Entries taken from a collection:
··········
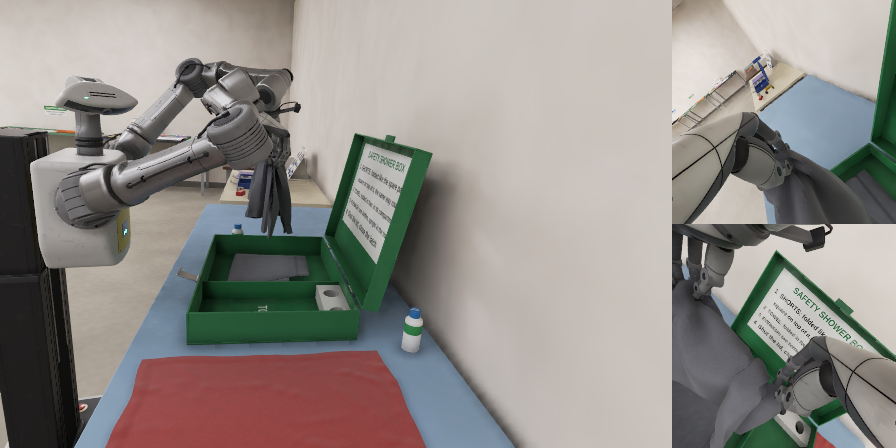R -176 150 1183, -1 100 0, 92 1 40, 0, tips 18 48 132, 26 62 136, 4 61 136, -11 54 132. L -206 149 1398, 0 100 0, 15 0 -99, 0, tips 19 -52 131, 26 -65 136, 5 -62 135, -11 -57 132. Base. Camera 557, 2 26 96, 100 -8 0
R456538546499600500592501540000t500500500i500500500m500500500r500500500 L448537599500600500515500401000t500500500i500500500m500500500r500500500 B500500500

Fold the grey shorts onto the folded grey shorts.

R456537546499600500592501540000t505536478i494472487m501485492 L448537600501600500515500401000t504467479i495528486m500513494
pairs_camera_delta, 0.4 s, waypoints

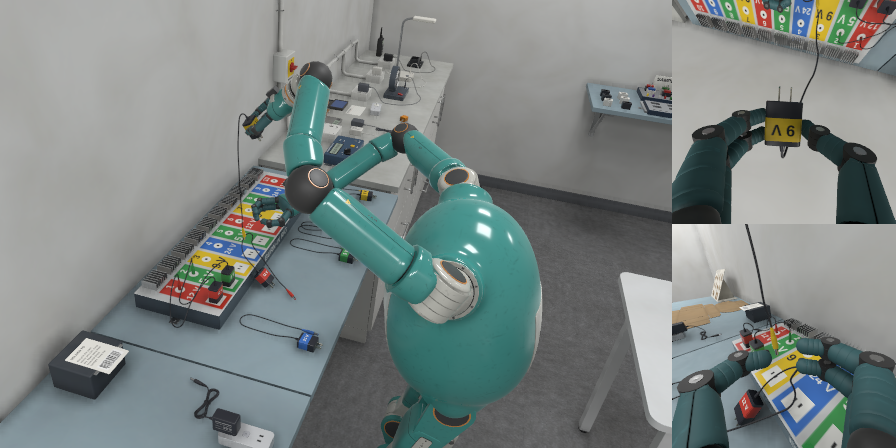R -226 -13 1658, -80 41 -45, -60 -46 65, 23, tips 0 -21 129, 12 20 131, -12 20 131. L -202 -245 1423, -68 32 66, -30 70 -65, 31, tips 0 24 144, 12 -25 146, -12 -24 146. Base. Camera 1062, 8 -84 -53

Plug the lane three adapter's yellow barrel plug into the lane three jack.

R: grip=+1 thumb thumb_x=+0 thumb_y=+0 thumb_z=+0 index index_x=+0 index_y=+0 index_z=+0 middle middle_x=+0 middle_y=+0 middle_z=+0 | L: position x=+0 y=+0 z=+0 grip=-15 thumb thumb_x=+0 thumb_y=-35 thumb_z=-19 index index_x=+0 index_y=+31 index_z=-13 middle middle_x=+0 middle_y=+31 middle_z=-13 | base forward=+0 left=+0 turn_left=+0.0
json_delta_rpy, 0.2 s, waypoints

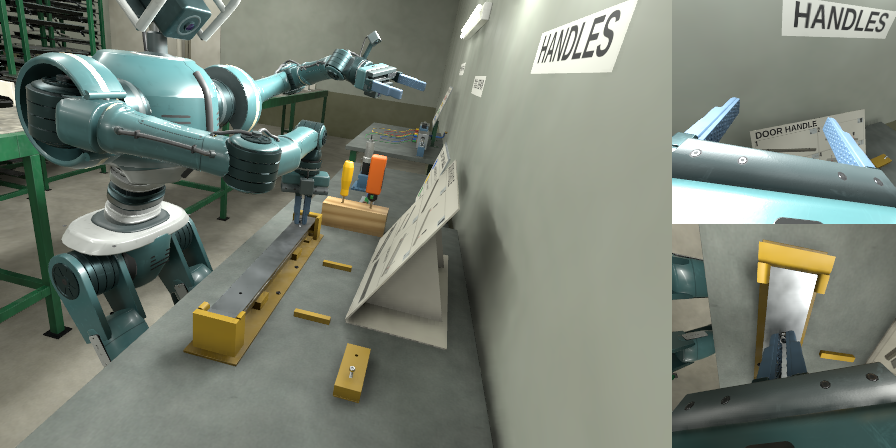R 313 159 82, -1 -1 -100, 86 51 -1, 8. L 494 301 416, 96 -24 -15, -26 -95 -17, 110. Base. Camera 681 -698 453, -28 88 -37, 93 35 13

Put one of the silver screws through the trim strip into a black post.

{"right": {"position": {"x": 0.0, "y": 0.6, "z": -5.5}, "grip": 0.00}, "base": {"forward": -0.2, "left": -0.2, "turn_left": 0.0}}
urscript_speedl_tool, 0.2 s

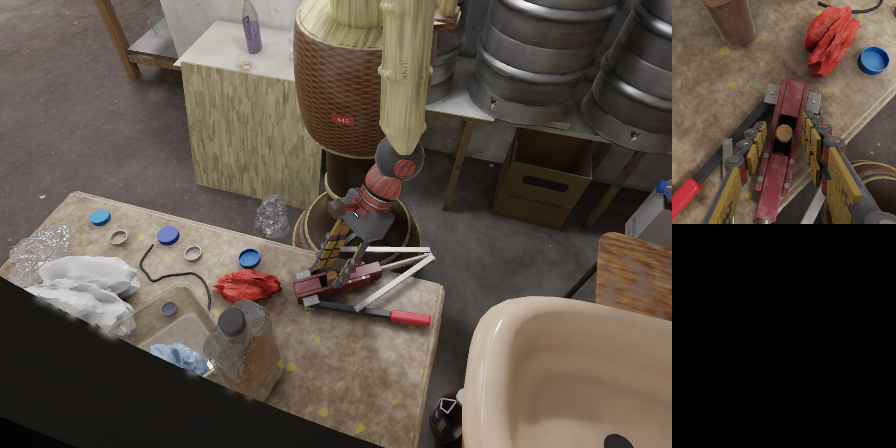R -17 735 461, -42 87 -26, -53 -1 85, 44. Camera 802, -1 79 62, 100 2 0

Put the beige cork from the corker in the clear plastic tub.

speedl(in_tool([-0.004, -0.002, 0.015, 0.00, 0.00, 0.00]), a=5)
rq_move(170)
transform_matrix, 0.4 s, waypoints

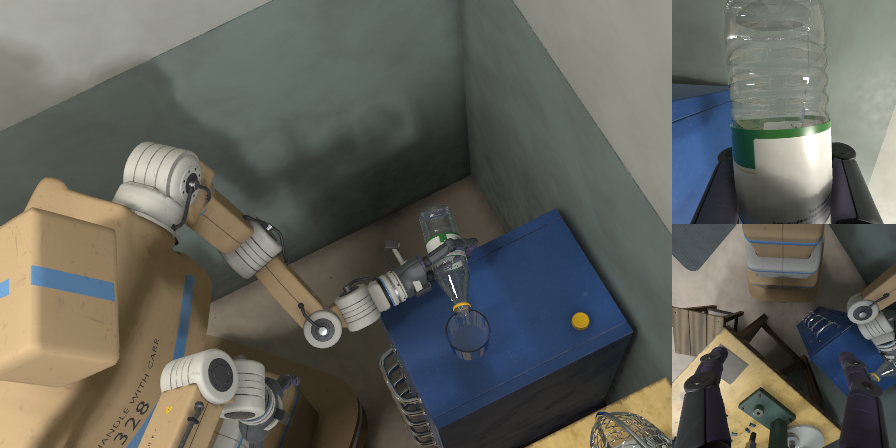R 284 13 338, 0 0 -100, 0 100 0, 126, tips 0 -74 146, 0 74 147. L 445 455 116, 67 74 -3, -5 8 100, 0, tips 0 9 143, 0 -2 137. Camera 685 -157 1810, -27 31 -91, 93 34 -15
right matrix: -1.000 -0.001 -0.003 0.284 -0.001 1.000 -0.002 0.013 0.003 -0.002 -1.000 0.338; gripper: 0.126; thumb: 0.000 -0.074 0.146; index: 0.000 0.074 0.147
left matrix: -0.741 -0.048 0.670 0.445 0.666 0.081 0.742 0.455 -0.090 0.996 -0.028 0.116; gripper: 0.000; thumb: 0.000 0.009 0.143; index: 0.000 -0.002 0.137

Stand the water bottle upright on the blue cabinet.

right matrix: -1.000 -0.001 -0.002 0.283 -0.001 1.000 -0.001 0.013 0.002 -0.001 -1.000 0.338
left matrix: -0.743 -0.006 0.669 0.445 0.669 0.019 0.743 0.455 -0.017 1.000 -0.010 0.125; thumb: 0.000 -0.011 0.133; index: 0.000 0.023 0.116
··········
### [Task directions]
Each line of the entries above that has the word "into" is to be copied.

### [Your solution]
Plug the lane three adapter's yellow barrel plug into the lane three jack.
Put one of the silver screws through the trim strip into a black post.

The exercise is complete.